Great ghoulish Halloween reads for kids

October 16, 2009|By JEFF RIDGEWAY / Special to The Herald-Mail

Autumn is the time for ghost stories. With the death of sunny summer and a foreboding of winter to come, dark and windy nights are on our minds.

Almost every community possesses tales of hauntings and other strange happenings. South Mountain has phantom cannon that are rolled uphill by unseen hands. The luminarias at Antietam National Battlefield bear an almost ghostly witness to the casualties of tragic, long ago deaths. Gettysburg, Pa., has ghosts on the battlefield.

Harpers Ferry National Historical Park has ghosts that appear on stairs in park buildings. Hagerstown itself has had incidents of spirits seen or heard in several of the downtown buildings.

I was born near Middleway, W.Va., the site of the infamous Wizard Clip haunting just 30 miles from Hagerstown. Many of the old homes in our area possess so many creaks and groans that it is no wonder people think their houses are haunted.


And Edgar Allan Poe - perhaps the most famous author of the macabre - died mysteriously on an October night in Baltimore in 1849.
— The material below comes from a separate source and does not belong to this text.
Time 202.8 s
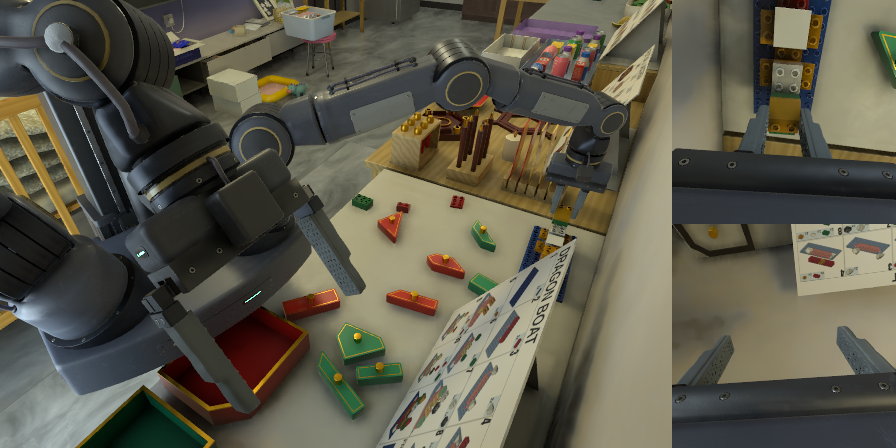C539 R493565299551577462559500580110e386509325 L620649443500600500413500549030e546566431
So as the rustling of the dead leaves and the chill of a brisk autumn wind turn our minds toward Poe, pumpkins and the warmth of fire, why not visit your local library and read something spooky?
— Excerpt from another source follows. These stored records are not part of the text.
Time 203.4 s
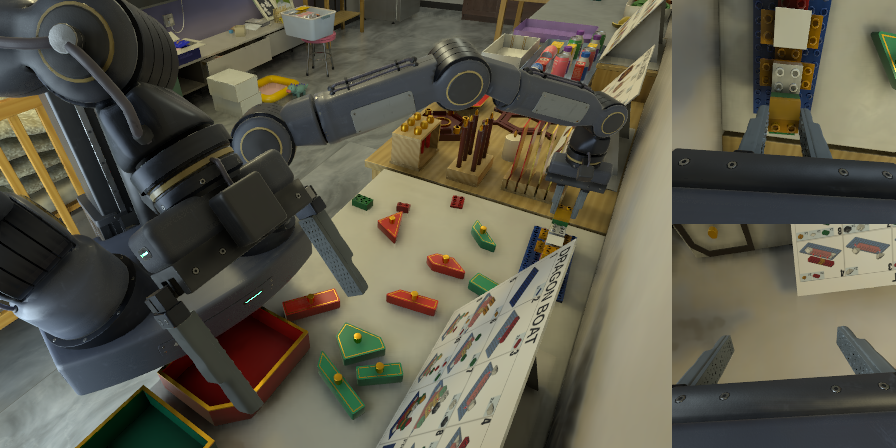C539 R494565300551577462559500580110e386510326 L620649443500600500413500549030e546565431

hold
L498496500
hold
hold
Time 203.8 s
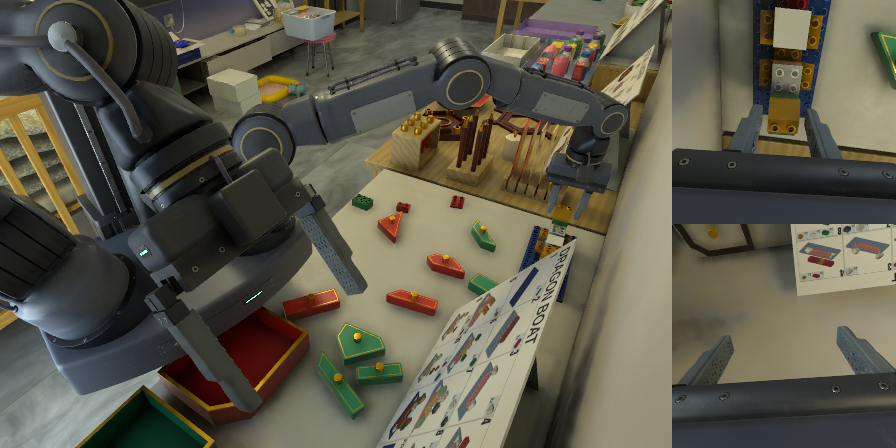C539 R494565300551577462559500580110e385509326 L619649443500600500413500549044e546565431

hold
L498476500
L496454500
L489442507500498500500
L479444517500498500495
  • "The Strange Story of Harpers Ferry," by Joseph Barry (ages 12 and older)

    This odd little book is in the Western Maryland Room's historical collection (and is sold at the Harper's Ferry national Historical Park bookstore), but contains the best account of the Wizard Clip haunting I have read.

  • "Scary Stories to Tell in the Dark," by Alvin Schwartz-Urban (ages 8 to 12)

    Folklore abounds in this slim volume that contains the "Hearse Song" and traditional stories like "The Hitchhiker."

    (Also "Scary Stories" II and III are available).

  • "The Graveyard Book," by Neil Gaiman (ages 11 and older)

    This book won the Newbery award in 2009 and is the story of a boy who escapes to a cemetery and is adopted by the ghosts who live there.

  • "The Halloween Tree," by Ray Bradbury (ages 10 and older)

    This is the classic story of one boy's time travel adventures through the history of Halloween from ancient Egypt to the present.

  • "Famous Ghosts," by Michael Teitelbaum (ages 8 and older)

    This slim children's book talks about Haunted Places, Ghostly Children, and Restless Spirits. You can find it in the 133's - Dewey Decimal-ese for the supernatural section.

  • "All the Lovely Bad Ones," by Mary Downing Hahn (ages 10 to 13)

    Travis and his sister Corey decide to boost business at their grandmother's Vermont inn by staging a few hauntings that soon draw tourists from across the country, but when their antics awaken a dark force, they must find a way to put to rest the ghosts they have disturbed.

  • "South Mountain Magic," by Madeline Dahlgren (ages 12 and older)

    Madeline Dahlgren lived in the Old South Mountain Inn and loved the fascinating local legends and lore of the building and nearby residents.

  • "Christina's Ghost," by Betty Ren Wright (ages 8 to 12)

    This interactive audio book tells the story of Christina's summer with her grumpy uncle in a spooky, isolated Victorian house and how it turns into a ghostly adventure.

  • "Odder Than Ever," by Bruce Coville (ages 11 to 13)

    This anthology pulls together six previously published stories and three new stories by this well-known fantasy and science-fiction writer.

  • "The Dark-Thirty: Southern Tales of the Supernatural," by Patricia McKissack (ages 8 to 12)

    With an extraordinary gift for suspense, McKissack brings us 10 original spine-tingling tales inspired by African-American history and the mystery of that eerie half-hour before nightfall - the dark-thirty.

  • "Nevermore: A Photobiography of Edgar Allan Poe," by Karen Lange (ages 11 and older)

    A photographic biography chronicling the life of author and poet Edgar Allan Poe, with images capturing key moments and phases in his life and highlighting his literary influence.

  • "Tales of Terror," by Edgar Allan Poe (ages 11 and older)

    This collection brings to the modern reader six of the most famous tales by the incomparable Poe. Dark, brooding, heart-stopping chillers, these are tales of death and murder, revenge and guilt.

    Jeff Ridgeway is the head of children's services at the Washington County Free Library.